ナツに肉体強化液とナノマシンなどを投与しながら睡眠学習をした後に手術を施した。(ナツは犬だが頭脳が人なので出来るらしい)
「ナツ、ご主人様好みに生まれ変わるのよ・・」
と悪の科学者みたいな台詞をナツに言う。そしてお医者さんがナツの手術を終えて俺の元に来た。
「手術は成功です。目が覚めれば大丈夫です」
「ありがとうございます」
そして間もなくナツが目を覚ました。俺はナツに駆け寄り言葉をかける。
「ナツ、私の言葉がわかる?」
「・・う・ん・・」
凄い・・計画どうりだけどやっぱり驚いた。犬が人の言葉を理解して人の言葉を話している。
「あなたの名前はナツよ」
「・・わた・し・は・ナツ・・」
「私の名前はユキよ。呼ぶときは・・そうね、お姉様と呼んでね」
「お・ねえ・・さま・・」
「よく出来たわ。偉いわナツ!」
「あり・がと・う」
何度か話している内にしっかり発音が出来るようになり手術の結果を見る事にした。
「じゃあナツ、手術の成果を見せてみて」
「はい、おねえさま」
と言った途端にナツが光り輝いた。眩しさで目を閉じる。

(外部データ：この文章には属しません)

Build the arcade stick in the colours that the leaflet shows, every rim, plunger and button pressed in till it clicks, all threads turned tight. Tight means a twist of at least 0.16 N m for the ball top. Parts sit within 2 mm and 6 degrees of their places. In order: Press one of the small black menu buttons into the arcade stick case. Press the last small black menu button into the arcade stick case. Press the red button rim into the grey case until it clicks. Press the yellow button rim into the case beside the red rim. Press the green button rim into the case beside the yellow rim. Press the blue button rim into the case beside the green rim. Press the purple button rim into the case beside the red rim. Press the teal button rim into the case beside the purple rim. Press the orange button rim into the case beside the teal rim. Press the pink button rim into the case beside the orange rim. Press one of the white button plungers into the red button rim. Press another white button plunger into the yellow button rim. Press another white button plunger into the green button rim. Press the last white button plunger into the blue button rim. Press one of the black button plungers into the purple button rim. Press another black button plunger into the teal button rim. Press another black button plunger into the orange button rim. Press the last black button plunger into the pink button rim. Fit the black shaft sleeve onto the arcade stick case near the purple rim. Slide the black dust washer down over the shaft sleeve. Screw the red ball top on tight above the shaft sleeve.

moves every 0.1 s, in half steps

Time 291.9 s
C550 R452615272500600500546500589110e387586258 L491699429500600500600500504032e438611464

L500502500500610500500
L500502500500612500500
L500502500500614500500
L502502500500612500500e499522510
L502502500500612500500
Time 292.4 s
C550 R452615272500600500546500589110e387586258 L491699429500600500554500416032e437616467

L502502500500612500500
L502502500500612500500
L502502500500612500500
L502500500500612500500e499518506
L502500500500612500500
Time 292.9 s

そして目を開けるとそこには同い年位の女の子が立っていた。
「ナツ・・なの・・?」
「はい、おねえさま」
「予想以上だわ・・凄く可愛いわ、ナツ!」
ちなみにナツは私の顔や体をモデルにしており、双子のようにそっくりである。
「ありがとうございます。おねえさま!」
「じゃあ犬に戻って屋敷に帰りましょう。ご主人様が待ってるわ」
「はい」
そしてまたもやナツは光り輝いた。そして俺はナツを抱き抱えて屋敷に帰った。